Ahead of the series, Najmul Hossain Shanto was named captain of Bangladesh in all three formats.
On 1st March 2024, Niroshan Dickwella was added to Sri Lanka's T20I squad as a replacement for Kusal Perera who was withdrawn due to respiratory infection.

On 2 March 2024, Jaker Ali was added to Bangladesh's T20I squad as a replacement for Aliss Islam who was ruled out due to finger injury.
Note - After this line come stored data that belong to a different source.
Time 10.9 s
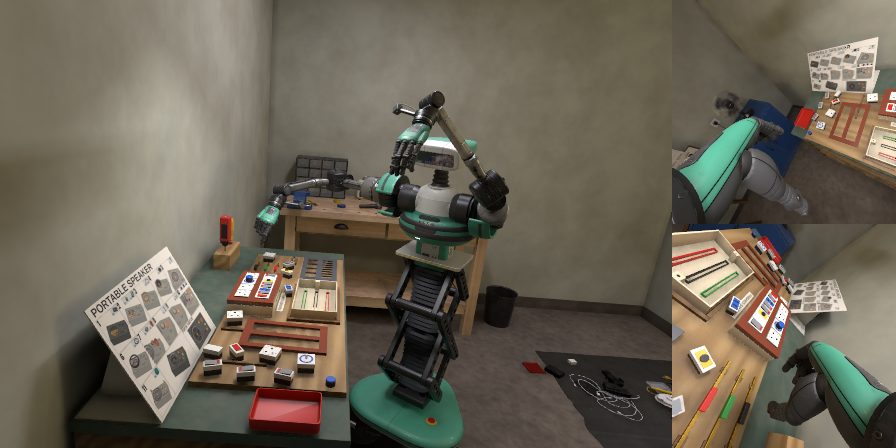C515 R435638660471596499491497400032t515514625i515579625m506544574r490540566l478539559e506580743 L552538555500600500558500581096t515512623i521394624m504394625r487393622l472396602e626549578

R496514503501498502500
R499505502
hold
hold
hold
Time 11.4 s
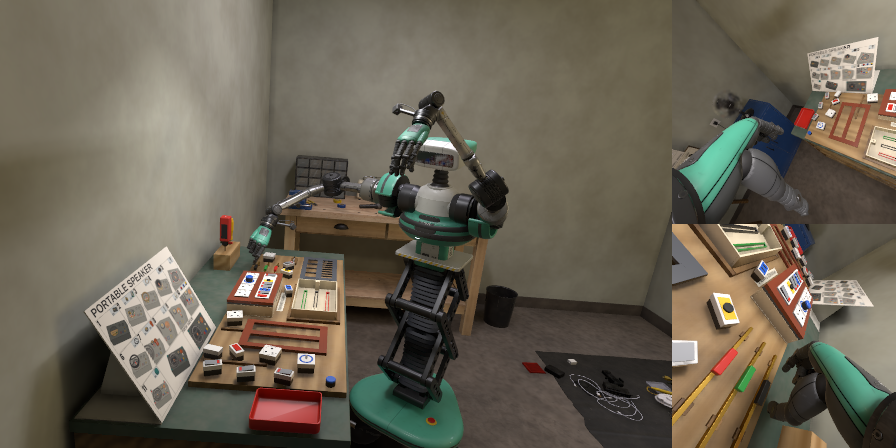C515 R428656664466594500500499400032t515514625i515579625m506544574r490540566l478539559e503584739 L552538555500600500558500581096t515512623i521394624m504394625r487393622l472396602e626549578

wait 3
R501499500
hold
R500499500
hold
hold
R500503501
On 16 March 2024, Jaker Ali was added to Bangladesh's ODI squad as a replacement for Litton Das who was released from the squad. On 17 March 2024, Tanzim Hasan Sakib was ruled out of the squad ahead of the third ODI due to hamstring injury, and was replaced by Hasan Mahmud.

On 19 March 2024, both Mushfiqur Rahim and Wanindu Hasaranga were ruled out the Test series. While Rahim was ruled out due to thumb injury, Hasaranga was suspended for the Test series for breaching of ICC code of conduct. On 20 March 2024, Towhid Hridoy was added to Bangladesh's Test squad as a replacement for Mushfiqur Rahim.

For the second Test, Shakib Al Hasan and Hasan Mahmud replaced Hridoy and Musfik Hasan in Bangladesh's squad.

On 27 March 2024, Asitha Fernando replaced injured Kasun Rajitha in Sri Lanka's squad for the second Test.